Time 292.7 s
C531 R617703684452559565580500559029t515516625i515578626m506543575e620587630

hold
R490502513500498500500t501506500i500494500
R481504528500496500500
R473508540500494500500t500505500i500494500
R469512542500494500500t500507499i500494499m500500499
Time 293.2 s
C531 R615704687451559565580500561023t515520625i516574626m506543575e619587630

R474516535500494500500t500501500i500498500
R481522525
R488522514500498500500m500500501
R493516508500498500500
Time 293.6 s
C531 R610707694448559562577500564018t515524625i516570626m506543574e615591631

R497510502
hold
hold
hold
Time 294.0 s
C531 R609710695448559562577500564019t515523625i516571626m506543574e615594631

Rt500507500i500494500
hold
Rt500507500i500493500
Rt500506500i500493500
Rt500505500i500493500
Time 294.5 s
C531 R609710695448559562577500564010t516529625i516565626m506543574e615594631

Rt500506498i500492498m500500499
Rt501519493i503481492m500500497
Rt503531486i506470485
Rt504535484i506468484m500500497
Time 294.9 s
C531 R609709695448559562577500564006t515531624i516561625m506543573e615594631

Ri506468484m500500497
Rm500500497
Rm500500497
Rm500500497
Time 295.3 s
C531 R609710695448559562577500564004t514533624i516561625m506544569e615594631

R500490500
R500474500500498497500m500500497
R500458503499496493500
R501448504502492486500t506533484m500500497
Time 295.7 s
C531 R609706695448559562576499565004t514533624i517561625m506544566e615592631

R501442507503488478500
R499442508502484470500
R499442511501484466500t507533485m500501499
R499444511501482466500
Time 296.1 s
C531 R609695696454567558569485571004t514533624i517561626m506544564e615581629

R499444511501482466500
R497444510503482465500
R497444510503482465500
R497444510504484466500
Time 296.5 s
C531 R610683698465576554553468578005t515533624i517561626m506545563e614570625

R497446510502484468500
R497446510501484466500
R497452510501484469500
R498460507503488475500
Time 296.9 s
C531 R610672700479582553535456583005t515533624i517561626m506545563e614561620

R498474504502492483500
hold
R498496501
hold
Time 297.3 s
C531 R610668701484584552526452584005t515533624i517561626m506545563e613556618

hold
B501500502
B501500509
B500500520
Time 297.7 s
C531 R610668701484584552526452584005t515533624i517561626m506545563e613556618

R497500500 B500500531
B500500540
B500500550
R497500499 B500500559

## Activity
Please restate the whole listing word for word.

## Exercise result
Time 292.7 s
C531 R617703684452559565580500559029t515516625i515578626m506543575e620587630

hold
R490502513500498500500t501506500i500494500
R481504528500496500500
R473508540500494500500t500505500i500494500
R469512542500494500500t500507499i500494499m500500499
Time 293.2 s
C531 R615704687451559565580500561023t515520625i516574626m506543575e619587630

R474516535500494500500t500501500i500498500
R481522525
R488522514500498500500m500500501
R493516508500498500500
Time 293.6 s
C531 R610707694448559562577500564018t515524625i516570626m506543574e615591631

R497510502
hold
hold
hold
Time 294.0 s
C531 R609710695448559562577500564019t515523625i516571626m506543574e615594631

Rt500507500i500494500
hold
Rt500507500i500493500
Rt500506500i500493500
Rt500505500i500493500
Time 294.5 s
C531 R609710695448559562577500564010t516529625i516565626m506543574e615594631

Rt500506498i500492498m500500499
Rt501519493i503481492m500500497
Rt503531486i506470485
Rt504535484i506468484m500500497
Time 294.9 s
C531 R609709695448559562577500564006t515531624i516561625m506543573e615594631

Ri506468484m500500497
Rm500500497
Rm500500497
Rm500500497
Time 295.3 s
C531 R609710695448559562577500564004t514533624i516561625m506544569e615594631

R500490500
R500474500500498497500m500500497
R500458503499496493500
R501448504502492486500t506533484m500500497
Time 295.7 s
C531 R609706695448559562576499565004t514533624i517561625m506544566e615592631

R501442507503488478500
R499442508502484470500
R499442511501484466500t507533485m500501499
R499444511501482466500
Time 296.1 s
C531 R609695696454567558569485571004t514533624i517561626m506544564e615581629

R499444511501482466500
R497444510503482465500
R497444510503482465500
R497444510504484466500
Time 296.5 s
C531 R610683698465576554553468578005t515533624i517561626m506545563e614570625

R497446510502484468500
R497446510501484466500
R497452510501484469500
R498460507503488475500
Time 296.9 s
C531 R610672700479582553535456583005t515533624i517561626m506545563e614561620

R498474504502492483500
hold
R498496501
hold
Time 297.3 s
C531 R610668701484584552526452584005t515533624i517561626m506545563e613556618

hold
B501500502
B501500509
B500500520
Time 297.7 s
C531 R610668701484584552526452584005t515533624i517561626m506545563e613556618

R497500500 B500500531
B500500540
B500500550
R497500499 B500500559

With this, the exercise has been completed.